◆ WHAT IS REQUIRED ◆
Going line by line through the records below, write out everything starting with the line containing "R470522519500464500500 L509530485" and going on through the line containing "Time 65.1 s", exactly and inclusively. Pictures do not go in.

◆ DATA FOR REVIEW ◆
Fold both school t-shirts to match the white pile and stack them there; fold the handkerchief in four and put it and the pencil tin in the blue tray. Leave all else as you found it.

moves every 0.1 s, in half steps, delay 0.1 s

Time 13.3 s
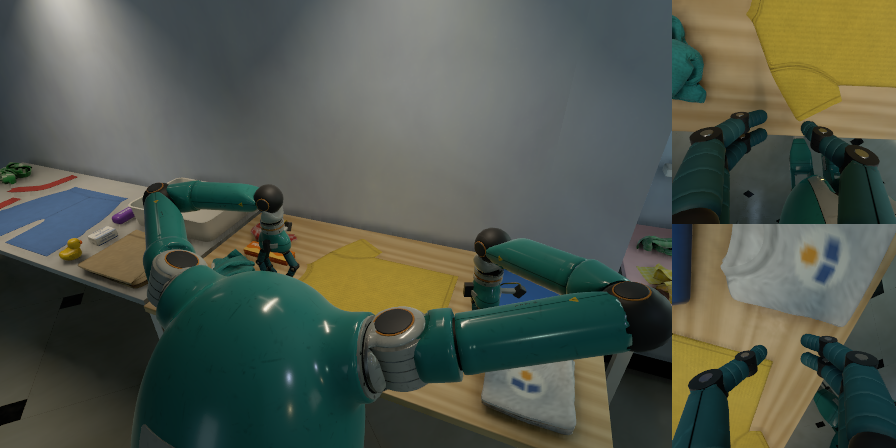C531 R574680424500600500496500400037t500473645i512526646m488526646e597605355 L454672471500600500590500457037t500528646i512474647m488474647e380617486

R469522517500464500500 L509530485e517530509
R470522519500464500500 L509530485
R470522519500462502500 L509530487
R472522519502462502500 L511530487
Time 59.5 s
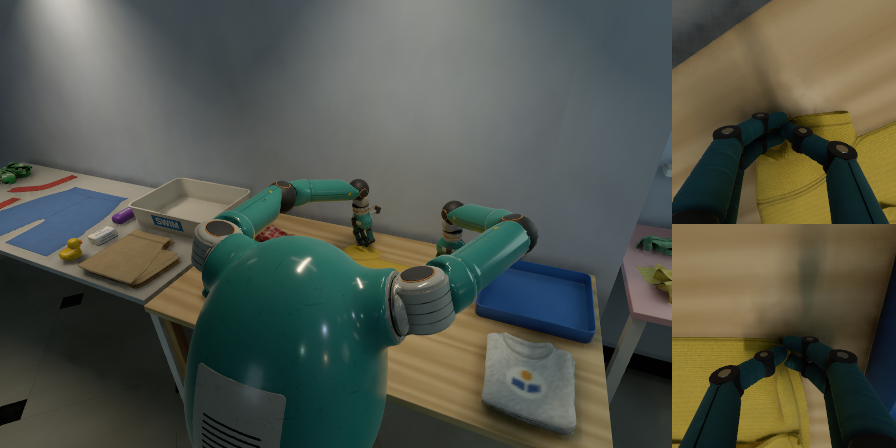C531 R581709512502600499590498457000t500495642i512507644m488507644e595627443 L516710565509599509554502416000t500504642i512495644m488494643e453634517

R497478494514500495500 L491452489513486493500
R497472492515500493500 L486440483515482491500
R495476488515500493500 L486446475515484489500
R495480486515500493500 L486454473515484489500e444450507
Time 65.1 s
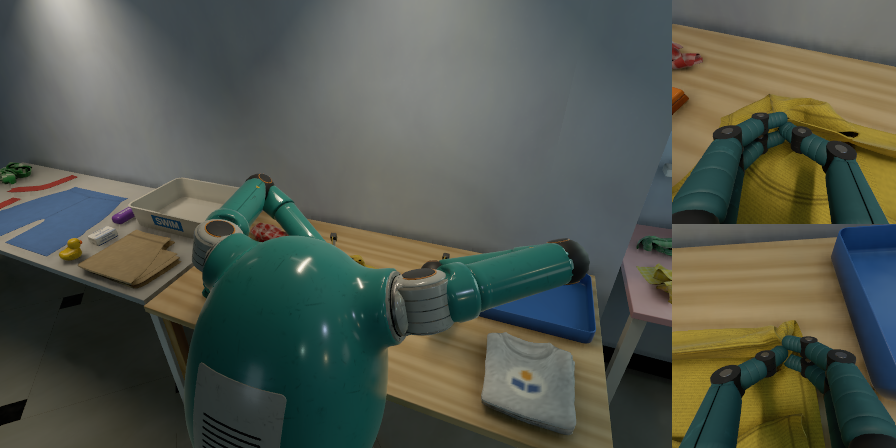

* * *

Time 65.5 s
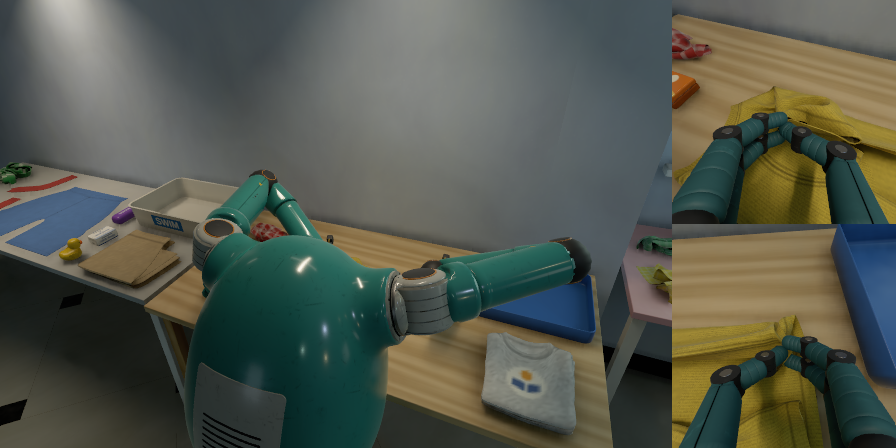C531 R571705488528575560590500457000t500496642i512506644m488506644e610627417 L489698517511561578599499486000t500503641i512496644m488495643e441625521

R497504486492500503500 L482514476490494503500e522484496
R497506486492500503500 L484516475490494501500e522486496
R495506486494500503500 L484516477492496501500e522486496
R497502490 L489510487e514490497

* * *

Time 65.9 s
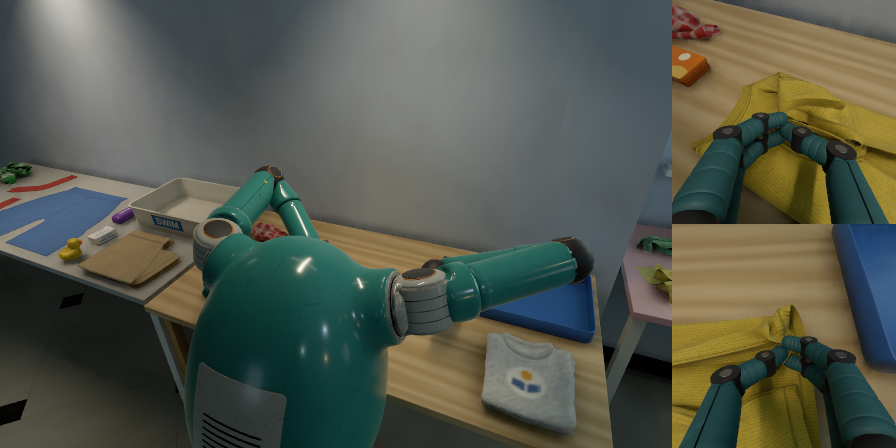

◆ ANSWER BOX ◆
R470522519500464500500 L509530485
R470522519500462502500 L509530487
R472522519502462502500 L511530487
Time 59.5 s
C531 R581709512502600499590498457000t500495642i512507644m488507644e595627443 L516710565509599509554502416000t500504642i512495644m488494643e453634517

R497478494514500495500 L491452489513486493500
R497472492515500493500 L486440483515482491500
R495476488515500493500 L486446475515484489500
R495480486515500493500 L486454473515484489500e444450507
Time 65.1 s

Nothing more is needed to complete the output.